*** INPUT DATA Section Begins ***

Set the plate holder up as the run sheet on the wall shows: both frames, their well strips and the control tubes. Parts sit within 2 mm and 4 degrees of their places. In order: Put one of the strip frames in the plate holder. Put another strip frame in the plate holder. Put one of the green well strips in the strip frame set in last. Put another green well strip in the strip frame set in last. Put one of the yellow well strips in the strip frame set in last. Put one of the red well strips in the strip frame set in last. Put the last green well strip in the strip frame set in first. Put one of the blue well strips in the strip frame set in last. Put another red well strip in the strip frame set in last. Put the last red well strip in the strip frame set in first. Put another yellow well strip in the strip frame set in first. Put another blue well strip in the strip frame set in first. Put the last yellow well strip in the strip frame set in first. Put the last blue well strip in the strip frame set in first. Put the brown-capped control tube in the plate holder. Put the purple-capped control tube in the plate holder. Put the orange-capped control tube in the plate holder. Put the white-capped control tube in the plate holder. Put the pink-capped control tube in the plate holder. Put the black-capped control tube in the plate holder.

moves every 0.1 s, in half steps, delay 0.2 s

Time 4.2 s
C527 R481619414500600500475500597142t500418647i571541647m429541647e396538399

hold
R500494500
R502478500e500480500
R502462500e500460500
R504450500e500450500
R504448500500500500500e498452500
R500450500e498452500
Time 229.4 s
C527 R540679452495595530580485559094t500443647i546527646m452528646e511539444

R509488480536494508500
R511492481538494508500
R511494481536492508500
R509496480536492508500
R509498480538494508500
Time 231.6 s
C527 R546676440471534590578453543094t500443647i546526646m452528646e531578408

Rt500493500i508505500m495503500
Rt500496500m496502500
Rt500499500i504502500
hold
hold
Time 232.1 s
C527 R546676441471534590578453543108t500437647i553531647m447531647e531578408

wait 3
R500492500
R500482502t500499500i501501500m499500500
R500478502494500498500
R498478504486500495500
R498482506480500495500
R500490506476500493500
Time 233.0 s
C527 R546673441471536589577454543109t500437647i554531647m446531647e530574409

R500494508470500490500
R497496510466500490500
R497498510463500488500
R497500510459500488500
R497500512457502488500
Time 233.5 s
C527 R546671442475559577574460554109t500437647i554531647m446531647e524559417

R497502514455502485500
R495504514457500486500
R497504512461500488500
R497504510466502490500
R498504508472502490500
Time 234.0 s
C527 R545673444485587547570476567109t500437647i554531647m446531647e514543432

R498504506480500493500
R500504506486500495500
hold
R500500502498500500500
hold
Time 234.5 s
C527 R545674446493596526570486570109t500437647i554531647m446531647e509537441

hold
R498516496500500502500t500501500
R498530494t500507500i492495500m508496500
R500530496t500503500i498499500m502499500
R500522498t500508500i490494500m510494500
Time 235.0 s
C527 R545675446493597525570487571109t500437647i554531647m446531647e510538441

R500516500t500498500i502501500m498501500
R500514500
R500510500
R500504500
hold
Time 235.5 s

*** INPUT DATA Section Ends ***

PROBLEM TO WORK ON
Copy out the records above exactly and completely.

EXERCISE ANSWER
Set the plate holder up as the run sheet on the wall shows: both frames, their well strips and the control tubes. Parts sit within 2 mm and 4 degrees of their places. In order: Put one of the strip frames in the plate holder. Put another strip frame in the plate holder. Put one of the green well strips in the strip frame set in last. Put another green well strip in the strip frame set in last. Put one of the yellow well strips in the strip frame set in last. Put one of the red well strips in the strip frame set in last. Put the last green well strip in the strip frame set in first. Put one of the blue well strips in the strip frame set in last. Put another red well strip in the strip frame set in last. Put the last red well strip in the strip frame set in first. Put another yellow well strip in the strip frame set in first. Put another blue well strip in the strip frame set in first. Put the last yellow well strip in the strip frame set in first. Put the last blue well strip in the strip frame set in first. Put the brown-capped control tube in the plate holder. Put the purple-capped control tube in the plate holder. Put the orange-capped control tube in the plate holder. Put the white-capped control tube in the plate holder. Put the pink-capped control tube in the plate holder. Put the black-capped control tube in the plate holder.

moves every 0.1 s, in half steps, delay 0.2 s

Time 4.2 s
C527 R481619414500600500475500597142t500418647i571541647m429541647e396538399

hold
R500494500
R502478500e500480500
R502462500e500460500
R504450500e500450500
R504448500500500500500e498452500
R500450500e498452500
Time 229.4 s
C527 R540679452495595530580485559094t500443647i546527646m452528646e511539444

R509488480536494508500
R511492481538494508500
R511494481536492508500
R509496480536492508500
R509498480538494508500
Time 231.6 s
C527 R546676440471534590578453543094t500443647i546526646m452528646e531578408

Rt500493500i508505500m495503500
Rt500496500m496502500
Rt500499500i504502500
hold
hold
Time 232.1 s
C527 R546676441471534590578453543108t500437647i553531647m447531647e531578408

wait 3
R500492500
R500482502t500499500i501501500m499500500
R500478502494500498500
R498478504486500495500
R498482506480500495500
R500490506476500493500
Time 233.0 s
C527 R546673441471536589577454543109t500437647i554531647m446531647e530574409

R500494508470500490500
R497496510466500490500
R497498510463500488500
R497500510459500488500
R497500512457502488500
Time 233.5 s
C527 R546671442475559577574460554109t500437647i554531647m446531647e524559417

R497502514455502485500
R495504514457500486500
R497504512461500488500
R497504510466502490500
R498504508472502490500
Time 234.0 s
C527 R545673444485587547570476567109t500437647i554531647m446531647e514543432

R498504506480500493500
R500504506486500495500
hold
R500500502498500500500
hold
Time 234.5 s
C527 R545674446493596526570486570109t500437647i554531647m446531647e509537441

hold
R498516496500500502500t500501500
R498530494t500507500i492495500m508496500
R500530496t500503500i498499500m502499500
R500522498t500508500i490494500m510494500
Time 235.0 s
C527 R545675446493597525570487571109t500437647i554531647m446531647e510538441

R500516500t500498500i502501500m498501500
R500514500
R500510500
R500504500
hold
Time 235.5 s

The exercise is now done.